Mais ce qui nous intéresse le plus, c’est bien les dispositions que l’on a prises pour faire face à ces dons du Ciel certes, mais qui, qu’on le veuille ou non, sont les fruits de ceux qui se sont appliqués à relancer la production et à secouer cette léthargie qui a longtemps engourdi aussi bien les esprits que les bras. Ces situations particulières qui permettront de faire bouger les statistiques, à bien des niveaux, demeureront exceptionnelles, jusqu’à ce que nous puissions les renouveler. C’est à ce moment-là que nous pourrions affirmer que le pays s’est bel et bien remis au travail.
Il n’en demeure pas moins que l’on vivra la même inquiétude l’année prochaine, parce que la Tunisie est toujours dans une zone dangereuse et qu’elle demeure sous l’effet du stress hydrique, que les menaces de la sécheresse sont toujours là.
C’est la raison pour laquelle nous ne devons pas lever le pied et continuer à adopter une politique qui recommande l’économie dans l’utilisation de l’eau. Franchement, nous n’avons pas distingué de changement, alors que nous étions en pleine crise. On escompte des millions de touristes supplémentaires sur le plan du tourisme et ce seront là de nouveaux consommateurs, pas seulement au niveau de l’eau. Le lavage des voitures, allait bon train dans les kiosques ou dans les garages improvisés. On nettoie à grande eau les devantures des magasins en pleine avenues etc…Heureusement que la pluie a voté pour la Tunisie, sinon nous n’en serions pas là.
A-t-on une idée de ce qu’a été le comportement du citoyen et des utilisateurs potentiels de l’eau, après les dispositions prises pour limiter ou interdire l’usage à outrance?
Personne n’en a parlé. Pourtant, l’orage passé, on aurait été bien inspiré de garder les mêmes recommandations, réaménagées certes, mais toujours prudentes.
De toutes les façons, ce léger mieux, ces nouveaux records, doivent encourager les responsables du secteur à activer la mise en place des dispositions prises en faveur des nouvelles générations. Une bouffée d’oxygène qui allège la pression, mais qui n’a pas résolu le problème de manière définitive.

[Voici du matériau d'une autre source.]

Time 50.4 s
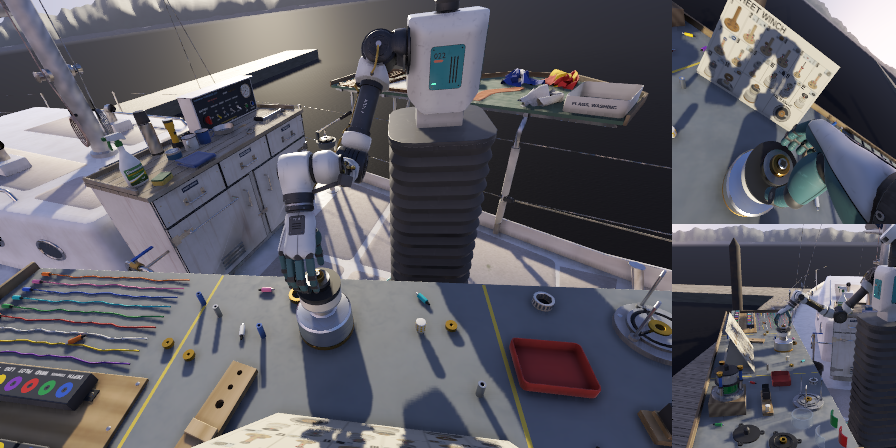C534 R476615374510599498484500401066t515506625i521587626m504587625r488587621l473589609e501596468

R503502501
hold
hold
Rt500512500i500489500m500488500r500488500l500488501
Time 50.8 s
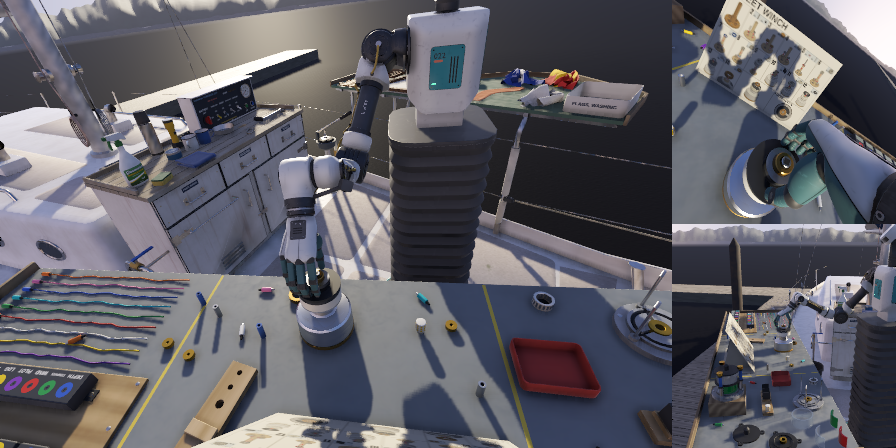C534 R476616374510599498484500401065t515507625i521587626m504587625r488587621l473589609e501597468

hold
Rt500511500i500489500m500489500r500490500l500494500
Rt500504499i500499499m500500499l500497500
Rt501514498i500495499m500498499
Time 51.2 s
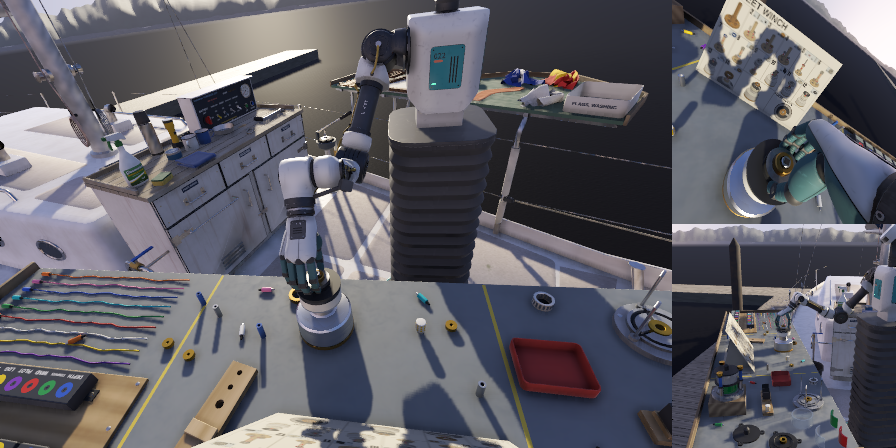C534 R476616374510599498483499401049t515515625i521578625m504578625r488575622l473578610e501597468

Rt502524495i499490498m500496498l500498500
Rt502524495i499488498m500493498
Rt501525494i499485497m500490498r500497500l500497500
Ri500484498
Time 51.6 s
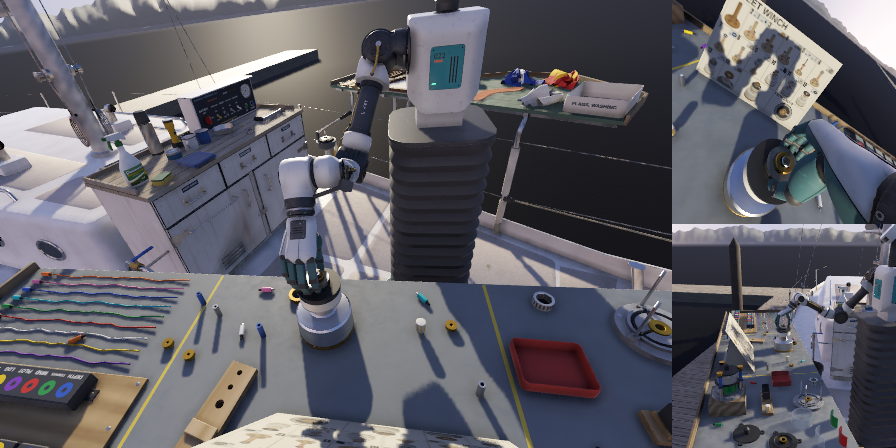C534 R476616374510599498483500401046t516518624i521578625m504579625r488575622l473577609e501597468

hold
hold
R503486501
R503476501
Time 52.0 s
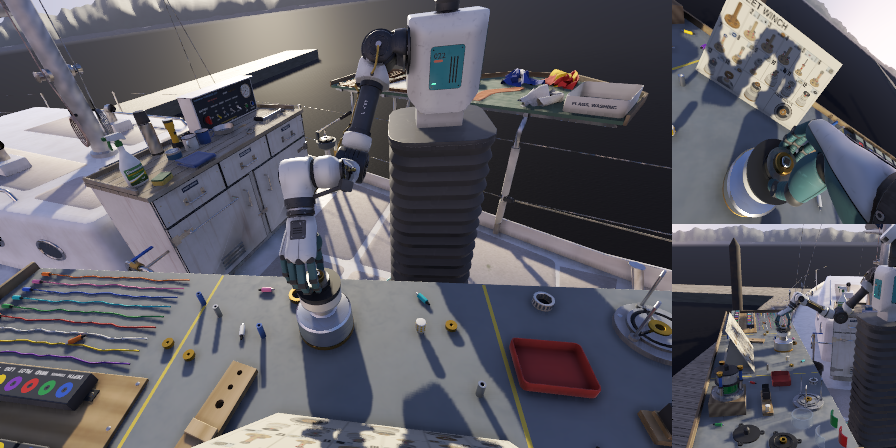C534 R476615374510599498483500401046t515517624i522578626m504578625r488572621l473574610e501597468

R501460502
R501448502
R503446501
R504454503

Il s’agit donc de poursuivre la politique mise en place pour s’équiper de stations de dessalement de l’eau de mer, tout en profitant de ce sursis céleste pour la renforcer. La réutilisation des eaux usées traitées pour l’agriculture, le fait de s’attacher à retenir et à conserver les eaux de pluie, sans parler des nouveaux barrages prévus, lancés ou en voire de finition.
Pour l’huile d’olive, il serait utile de mettre en place suffisamment à l’avance, le plan d’action qui tienne compte du fait que notre production augmentera tous les ans. Pour la bonne raison que nous continuons à planter des milliers de pieds d’oliviers.
Engager dès à présent les dispositions à prendre pour stocker l’huile d’olive, déterminer la quantité à mettre à la disposition du marché local et pourquoi pas, fixer la fourchette des prix pour éviter ces feuilletons d’un autre âge qu’affectionnent des responsables du secteur qui se comportent comme des revendeurs d’antiquités au marché aux puces, cibler une nouvelle clientèle étrangère, mobiliser les concepteurs d’emballages pour assurer une plus-value et réduire l’exportation en vrac, opter pour le verre dont nous sommes producteurs à la place des autres matériaux dont nous sommes importateurs, figurent parmi les options à prendre suffisamment à l’avance.
En ce qui concerne les céréales, se posera le cas de l’emmagasinage ou la protection de ces grandes quantités. Il paraît que l’on se prépare à aménager des abris en plein air. Si on le dit, c’est que c’est possible. Mais pourquoi ne pas utiliser ces immenses infrastructures sportives qui attendent une décision de réfection. Il y a de grands espaces couverts d’accès facile. Cela nous semble plus indiqué qu’un stockage en pleine nature. C’est à voir, cela mérite la peine de faire l’économie du risque.
Des records oui, mais il faut savoir s’y prendre à temps pour ne pas être pris de vitesse.